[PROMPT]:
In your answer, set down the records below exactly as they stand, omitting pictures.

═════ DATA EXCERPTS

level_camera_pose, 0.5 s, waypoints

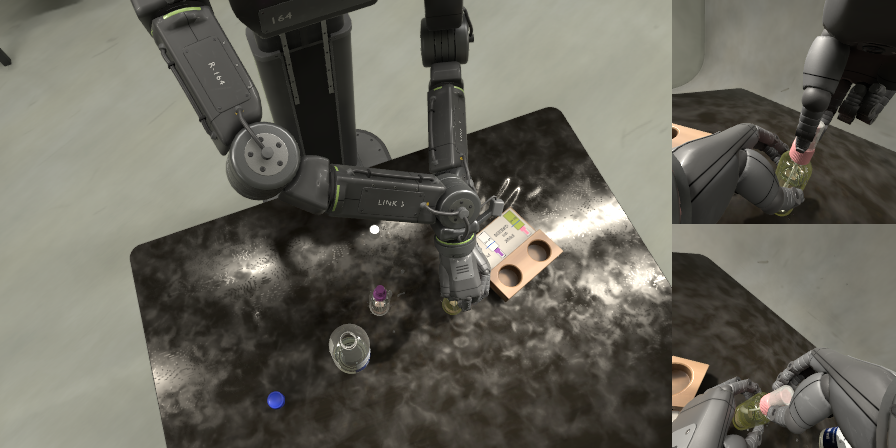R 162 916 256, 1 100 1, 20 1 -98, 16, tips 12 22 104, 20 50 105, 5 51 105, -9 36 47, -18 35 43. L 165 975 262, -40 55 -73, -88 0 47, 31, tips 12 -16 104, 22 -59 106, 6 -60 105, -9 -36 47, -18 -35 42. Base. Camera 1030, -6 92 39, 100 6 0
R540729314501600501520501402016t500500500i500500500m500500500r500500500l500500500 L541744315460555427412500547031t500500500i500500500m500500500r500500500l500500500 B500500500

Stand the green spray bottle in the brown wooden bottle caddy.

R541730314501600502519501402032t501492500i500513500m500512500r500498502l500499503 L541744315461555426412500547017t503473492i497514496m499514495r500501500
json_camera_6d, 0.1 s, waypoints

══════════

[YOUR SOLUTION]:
level_camera_pose, 0.5 s, waypoints

R 162 916 256, 1 100 1, 20 1 -98, 16, tips 12 22 104, 20 50 105, 5 51 105, -9 36 47, -18 35 43. L 165 975 262, -40 55 -73, -88 0 47, 31, tips 12 -16 104, 22 -59 106, 6 -60 105, -9 -36 47, -18 -35 42. Base. Camera 1030, -6 92 39, 100 6 0
R540729314501600501520501402016t500500500i500500500m500500500r500500500l500500500 L541744315460555427412500547031t500500500i500500500m500500500r500500500l500500500 B500500500

Stand the green spray bottle in the brown wooden bottle caddy.

R541730314501600502519501402032t501492500i500513500m500512500r500498502l500499503 L541744315461555426412500547017t503473492i497514496m499514495r500501500
json_camera_6d, 0.1 s, waypoints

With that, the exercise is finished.